Папа покосился на меня, как скакун на своего жокея, мол, а теперь куда поскачем, Женюрка?

– А вы когда духи купите, – спросил я. – А то нам домой пора?

– Вот-вот, – горестно сказала тётка и закрыла накрашенные глаза, – даже духи к празднику мне приходится покупать самой. Ни детей, ни мужа. А всё потому, что я любила только тебя.

– Но я был такой невзрачный, – сказал папа.

– Кстати, сын – твоя копия, – невпопад сказала тётка. Наверное, она думала совсем о другом. – Знаете что? Оставайтесь у меня жить.

– Как это? – разом спросили мы с папой.

– А вот как, – тётка обвела рукой комнату. – Хоромы у меня просторные. Но ведь я в них совсем одна. Не бросайте меня, а?

Тут папа встал из-за стола. Чуть-чуть раньше меня. И пошёл к двери. Вернее, мы пошли. Вернее, побежали. Схватили фанеру, и – на улицу. Хорошо, что ботинки не снимали.

Я пару раз оглянулся – нет ли погони? Вот ведь вруха какая оказалась! Духи не купила. Вруха. Папу она любила. Вруха. И то, что я невзрачный, ух, вруха!

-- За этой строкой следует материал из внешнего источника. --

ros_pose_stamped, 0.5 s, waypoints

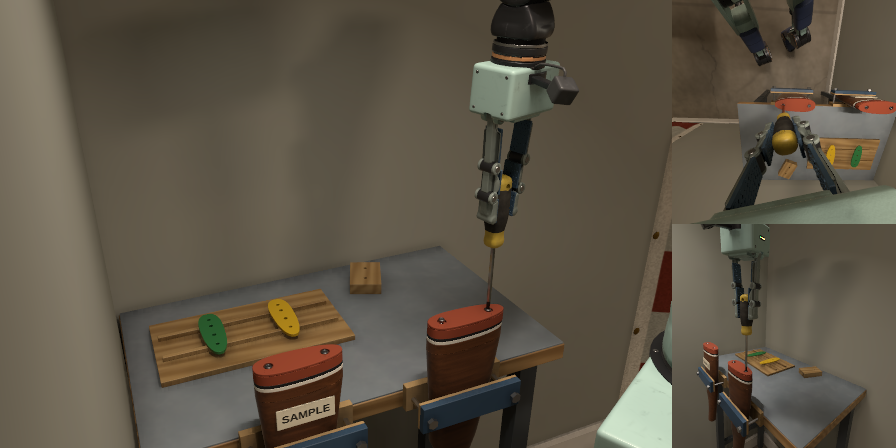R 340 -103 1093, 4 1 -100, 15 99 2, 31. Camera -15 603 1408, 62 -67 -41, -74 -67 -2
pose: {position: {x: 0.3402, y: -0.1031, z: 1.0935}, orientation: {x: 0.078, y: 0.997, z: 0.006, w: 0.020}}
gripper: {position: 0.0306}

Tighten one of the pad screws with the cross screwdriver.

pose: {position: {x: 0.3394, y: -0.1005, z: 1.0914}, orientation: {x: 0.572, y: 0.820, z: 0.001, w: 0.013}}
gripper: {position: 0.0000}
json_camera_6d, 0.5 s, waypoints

Мы с папой так разволновались, что фанеру на папу шиворот-навыворот повесили! Духами внутрь, а чистой стороной наружу. И тут меня осенило. Я взял кусок битого кирпича и написал на обоих щитах: «Мы любим нашу маму-мамулечку!» И до вечера мы ходили среди людей, чтобы все знали, что мы любим нашу маму-мамулечку. А потом пошли домой.

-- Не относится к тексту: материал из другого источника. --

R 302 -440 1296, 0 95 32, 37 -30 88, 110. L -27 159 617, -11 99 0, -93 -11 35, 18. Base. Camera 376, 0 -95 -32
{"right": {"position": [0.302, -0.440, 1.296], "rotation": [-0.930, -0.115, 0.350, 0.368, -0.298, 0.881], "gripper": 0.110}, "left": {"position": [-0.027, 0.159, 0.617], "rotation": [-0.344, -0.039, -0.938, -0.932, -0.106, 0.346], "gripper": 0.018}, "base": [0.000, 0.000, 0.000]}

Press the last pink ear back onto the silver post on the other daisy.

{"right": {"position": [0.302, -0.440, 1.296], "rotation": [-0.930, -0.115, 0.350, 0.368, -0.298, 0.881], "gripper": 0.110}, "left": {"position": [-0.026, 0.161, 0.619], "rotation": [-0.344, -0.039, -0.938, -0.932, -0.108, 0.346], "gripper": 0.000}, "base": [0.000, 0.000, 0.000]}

Во дворе нас окружили соседи. Они проводили нас до подъезда.

А на балконе стояла наша мама-мамулечка и смеялась, а соседи её поздравляли.

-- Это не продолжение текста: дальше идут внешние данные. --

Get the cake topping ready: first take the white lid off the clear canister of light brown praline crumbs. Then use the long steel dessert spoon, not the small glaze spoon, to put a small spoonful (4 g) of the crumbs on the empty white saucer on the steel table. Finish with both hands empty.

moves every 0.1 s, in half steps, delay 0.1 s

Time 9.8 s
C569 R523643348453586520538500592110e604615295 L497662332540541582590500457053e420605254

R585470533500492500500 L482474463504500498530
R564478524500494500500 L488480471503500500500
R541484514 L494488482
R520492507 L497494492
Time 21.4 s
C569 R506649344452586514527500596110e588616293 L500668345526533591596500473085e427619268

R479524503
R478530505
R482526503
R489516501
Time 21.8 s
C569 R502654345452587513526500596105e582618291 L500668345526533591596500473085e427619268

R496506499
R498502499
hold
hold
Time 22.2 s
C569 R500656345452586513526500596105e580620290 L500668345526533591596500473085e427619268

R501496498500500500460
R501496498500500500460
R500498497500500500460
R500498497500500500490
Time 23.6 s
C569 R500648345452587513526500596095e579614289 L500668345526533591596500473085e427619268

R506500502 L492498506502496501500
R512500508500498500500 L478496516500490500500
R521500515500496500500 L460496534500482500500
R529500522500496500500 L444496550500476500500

Мы с папой стояли со своими щитами и тоже аплодировали маме-мамулечке как сумасшедшие.

А мама-мамулечка крикнула нам с балкона, что такого замечательного подарка ей ещё не дарили.

Когда я лёг спать, то вдруг подумал про ту тётку в золоте, которой никто ничего не подарил.

– Ладно, – подумал я, засыпая, – обязательно что-нибудь ей подарю. Дневник-то мой ей, конечно, не интересен. Стишок тоже уже не помню. Но вот если я найду старую лыжу, то…

Тут я заснул. Хороший вышел праздник. Каждый год бы так.